A trader works at the New York Stock Exchange in New York, the United States, May 29, 2018. U.S. stocks closed lower on Tuesday. The Dow was down 1.58 percent to 24,361.45, and the S&P 500 was down 1.16 percent to 2,689.86, while the Nasdaq fell 0.50 percent to 7,396.59. (Xinhua/Wang Ying)
NEW YORK, May 29 (Xinhua) -- U.S. stocks closed sharply lower on Tuesday amid concerns over Italian politics and rout of bank stocks.
The Dow Jones Industrial Average was down 391.64 points, or 1.58 percent, to 24,361.45. The S&P 500 was down 31.47 points, or 1.16 percent, to 2,689.86. The Nasdaq Composite Index fell 37.26 points, or 0.50 percent, to 7,396.59.
Investors were concerned about Italian politics. With an assertive move to put a temporary end to an 85-day-long stalemate, Italian President Sergio Mattarella on Monday named economist Carlo Cottarelli as Italy's new prime minister-designate.
Cottarelli was asked to form a technical cabinet able to lead the country to snap elections -- either in late 2018 or early 2019 -- after the efforts by anti-establishment Five Star Movement (M5S) and rightwing League to form a government failed on Sunday.
Shares of large banks went down sharply, following a drop in U.S. Treasury yields.
As the risk-off attitude fueled demand for safer asset classes, the rate on the U.S. 10-year Treasury yields fell to 2.78 percent Tuesday, down from highs above 3.1 percent in recent weeks.
Large banks such as JPMorgan Chase, Morgan Stanley, and Goldman Sachs all plunged more than 3 percent at market close.
Shares of JPMorgan Chase erased 4.27 percent to close at 105.93 U.S. dollars apiece. Shares of Morgan Stanley dropped 5.75 percent to close at 49.96 dollars apiece after its co-head of wealth management division said business slowed in the past three months. Stocks of Goldman Sachs declined 3.4 percent to close at 227.03 dollars apiece.

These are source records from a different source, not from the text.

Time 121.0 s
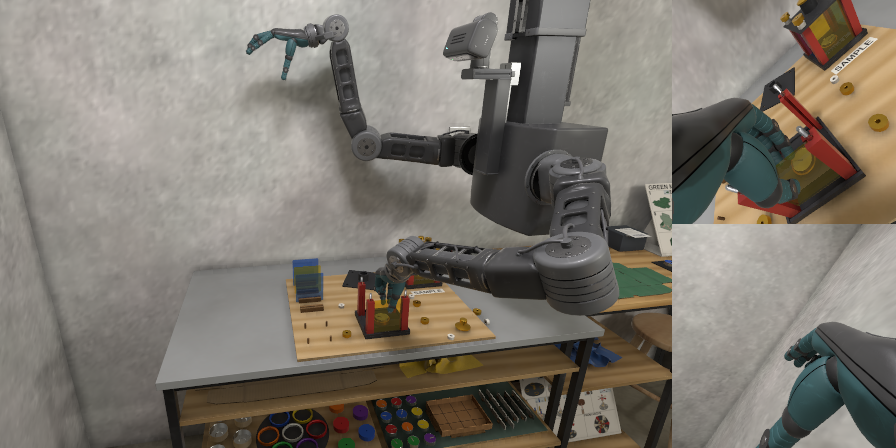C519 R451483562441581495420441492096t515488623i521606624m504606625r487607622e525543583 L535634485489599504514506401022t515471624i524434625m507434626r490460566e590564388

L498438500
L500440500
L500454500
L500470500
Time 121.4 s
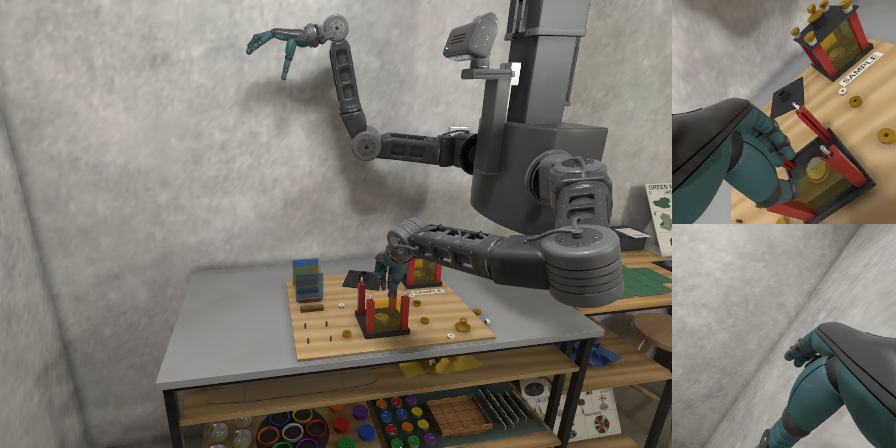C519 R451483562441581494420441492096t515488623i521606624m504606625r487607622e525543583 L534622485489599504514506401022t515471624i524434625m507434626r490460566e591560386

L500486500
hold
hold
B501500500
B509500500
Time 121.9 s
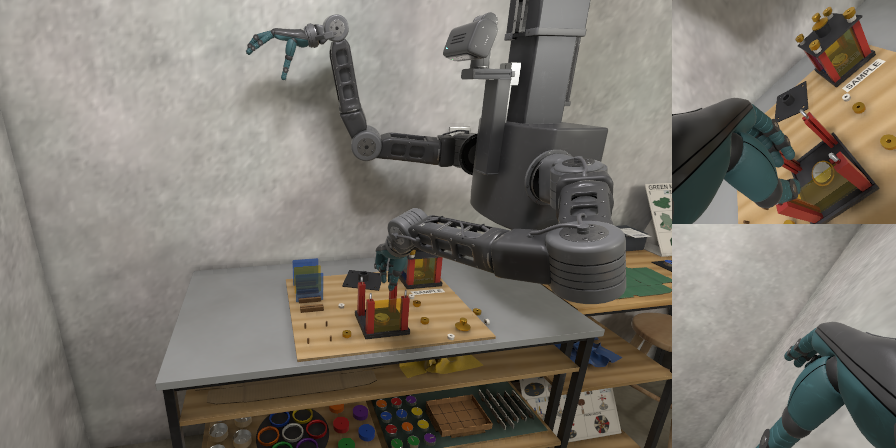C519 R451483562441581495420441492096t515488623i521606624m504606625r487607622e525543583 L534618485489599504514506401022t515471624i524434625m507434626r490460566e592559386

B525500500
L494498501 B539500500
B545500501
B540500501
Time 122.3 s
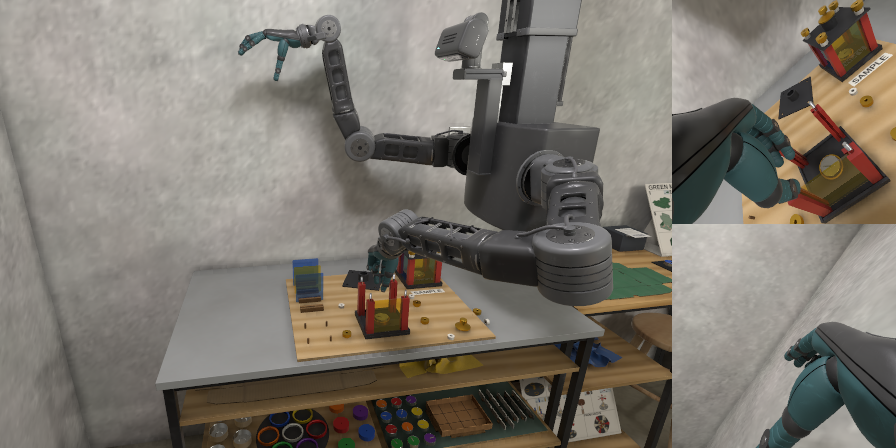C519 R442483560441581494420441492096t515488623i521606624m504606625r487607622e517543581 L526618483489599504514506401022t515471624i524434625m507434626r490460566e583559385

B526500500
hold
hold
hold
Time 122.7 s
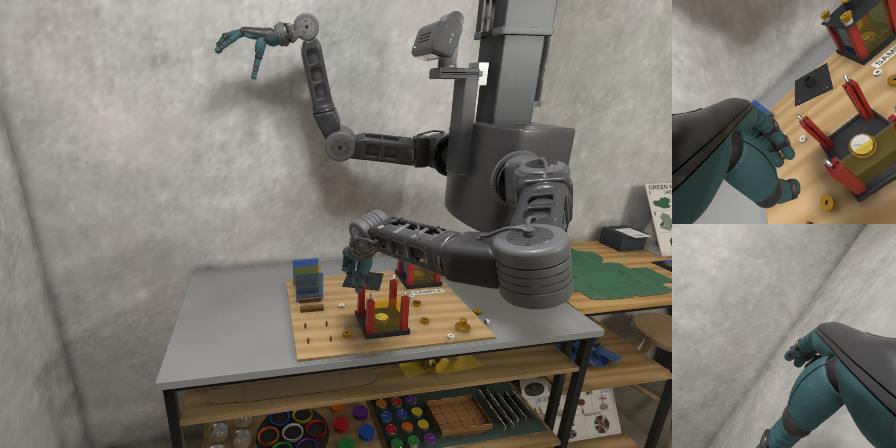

On the economic front, the Conference Board Consumer Confidence Index increased in May, following a modest decline in April after a downward revision. The index now stands at 128.0, up from 125.6 in April.
The index measures U.S. sentiment on current economic conditions and expectations for the next six months. Consumer spending accounts for about 70 percent of U.S. economic activity, drawing economists' attention to the numbers.
U.S. home prices continued their rise in March, with growth in big cities accelerating, said a report on Tuesday.
According to a report released by S&P Dow Jones Indices Tuesday, the S&P CoreLogic Case-Shiller U.S. National Home Price NSA Index reported a 6.5-percent annual gain in March, the same as the previous month.
The 10-City Composite annual increase came in at 6.5 percent, up from 6.4 percent in the previous month. The 20-City Composite posted a 6.8 percent year-over-year gain, no change from the previous month.